São Paulo (SP) – A quinta-feira, 20 de agosto, foi um retrato da diversidade de estratégias na corrida presidencial. Entre visitas a centros de comércio, articulações com movimentos sociais e sabatinas, os candidatos se dividiram em uma maratona de compromissos que focaram tanto na economia quanto na mobilização de bases regionais.
Em São Paulo, o clima foi de foco total nos custos de vida. Flávio Bolsonaro (PL) visitou o Armazém Solidário na zona leste, onde aproveitou para criticar a inflação dos alimentos e os preços elevados de itens essenciais. Em seguida, o candidato seguiu para o Mercado Municipal de São Miguel Paulista e participou de uma partida de futebol no Clube da Comunidade Waldemar Moreno. Ainda na capital paulista, Ronaldo Caiado (PSD) percorreu o bairro do Brás conversando com comerciantes. O candidato aproveitou o espaço para condenar as atuais regras fiscais, apontando que o cenário de juros altos sufoca o capital de giro e endivida as famílias, além de defender a regulamentação das apostas esportivas, as chamadas bets.

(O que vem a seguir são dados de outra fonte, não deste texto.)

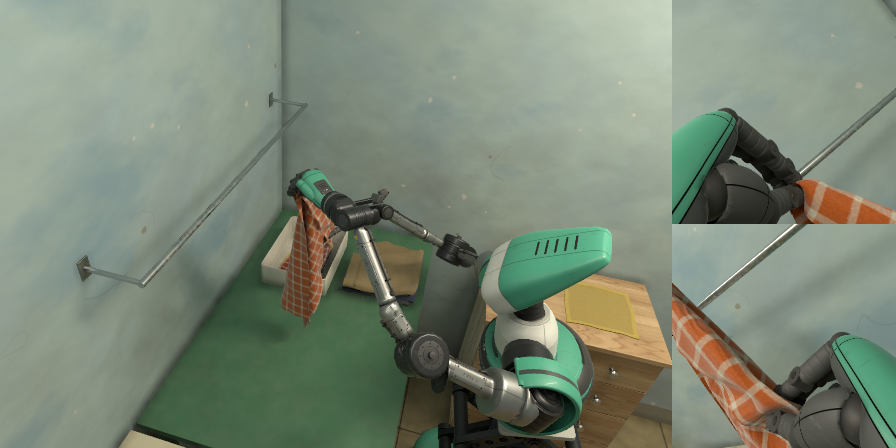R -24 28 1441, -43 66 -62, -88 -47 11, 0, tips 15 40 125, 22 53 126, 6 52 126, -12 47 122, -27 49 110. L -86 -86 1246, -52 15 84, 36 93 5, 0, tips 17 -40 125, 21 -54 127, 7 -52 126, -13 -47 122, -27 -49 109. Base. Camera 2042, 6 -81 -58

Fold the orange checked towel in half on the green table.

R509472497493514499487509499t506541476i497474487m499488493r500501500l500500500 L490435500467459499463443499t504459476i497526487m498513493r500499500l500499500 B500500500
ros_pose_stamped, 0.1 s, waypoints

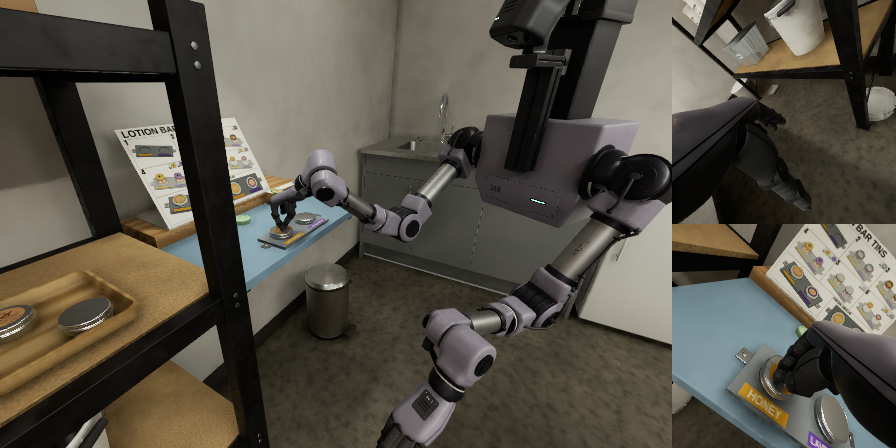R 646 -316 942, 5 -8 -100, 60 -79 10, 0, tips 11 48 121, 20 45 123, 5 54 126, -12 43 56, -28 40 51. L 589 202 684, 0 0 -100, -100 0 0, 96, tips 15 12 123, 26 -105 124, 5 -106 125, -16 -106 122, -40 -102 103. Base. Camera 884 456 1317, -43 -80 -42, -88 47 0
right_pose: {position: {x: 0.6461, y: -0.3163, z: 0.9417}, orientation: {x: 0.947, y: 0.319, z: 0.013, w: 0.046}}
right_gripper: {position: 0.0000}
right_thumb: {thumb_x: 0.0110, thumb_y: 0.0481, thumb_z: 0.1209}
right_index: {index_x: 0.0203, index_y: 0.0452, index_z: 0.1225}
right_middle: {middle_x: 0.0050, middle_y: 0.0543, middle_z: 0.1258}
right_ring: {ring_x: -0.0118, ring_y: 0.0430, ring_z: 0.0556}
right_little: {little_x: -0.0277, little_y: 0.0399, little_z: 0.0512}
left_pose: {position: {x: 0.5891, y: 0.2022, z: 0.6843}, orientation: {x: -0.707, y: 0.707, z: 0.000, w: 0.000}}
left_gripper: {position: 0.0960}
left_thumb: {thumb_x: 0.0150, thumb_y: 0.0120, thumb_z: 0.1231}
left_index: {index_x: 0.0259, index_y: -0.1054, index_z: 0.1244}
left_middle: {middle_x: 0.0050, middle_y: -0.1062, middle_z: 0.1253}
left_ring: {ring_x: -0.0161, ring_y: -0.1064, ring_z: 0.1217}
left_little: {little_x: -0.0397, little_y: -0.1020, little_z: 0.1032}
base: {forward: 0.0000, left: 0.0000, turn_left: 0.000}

Augusto Cury (Avante) adotou uma postura mais técnica, dedicando o dia à preparação para o debate na TV Band, previsto para o domingo (23), além de realizar uma visita ao Hospital Samaritano e conceder entrevista sobre neurodiversidade. Já Edmilson Costa (PCB) tinha compromisso agendado com o lançamento de um livro em uma livraria paulistana, enquanto Rui Costa Pimenta (PCO) concentrou sua atividade em diálogos com a coordenação de campanha e participações no canal oficial do partido.
Fora do eixo principal, o Nordeste foi palco de movimentos estratégicos. Luiz Inácio Lula da Silva (PT) participou de um ato em Natal, no Rio Grande do Norte, onde reforçou a promessa de ampliar o acesso a serviços modernos de saúde e odontologia caso seja reeleito. O ex-presidente também se posicionou contra a escala de trabalho 6×1 e a tributação de pequenas compras internacionais. Em Alagoas, Renan Santos (Missão) defendeu a vaquejada como um motor econômico e cultural, argumentando que o setor carece de profissionalização para atingir um potencial de faturamento bilionário.
Hertz Dias (PSTU) cumpriu agenda em São João del-Rei, Minas Gerais, focando no setor trabalhista. O candidato defendeu a revogação de reformas previdenciárias e trabalhistas, propondo uma jornada de 36 horas semanais sem redução salarial. No Rio de Janeiro, Samara Martins (UP) focou na pauta social. Após panfletagem no mercado popular Saara, a candidata vinculou o aumento do salário mínimo e a renda à proteção contra a violência doméstica, encerrando o dia em um encontro no centro da cidade.
Entre os demais nomes na disputa, Clariana Barão (DC) dedicou o dia a entrevistas em veículos do Mato Grosso, enquanto Wilson Grassi (Democrata) manteve uma agenda interna de alinhamento com seu comitê e candidatos a cargos legislativos em Salvador. Romeu Zema (Novo) optou por não divulgar compromissos públicos.
O cenário jurídico também impôs mudanças no pleito. O TSE determinou, no início da tarde, a interrupção de todas as ações de campanha de Pablo Marçal (PRTB). A decisão permanece em vigor até que a Corte defina a situação eleitoral do empresário, cuja candidatura havia sido sustentada por uma liminar após condenação por inelegibilidade, conforme a Lei da Ficha Limpa.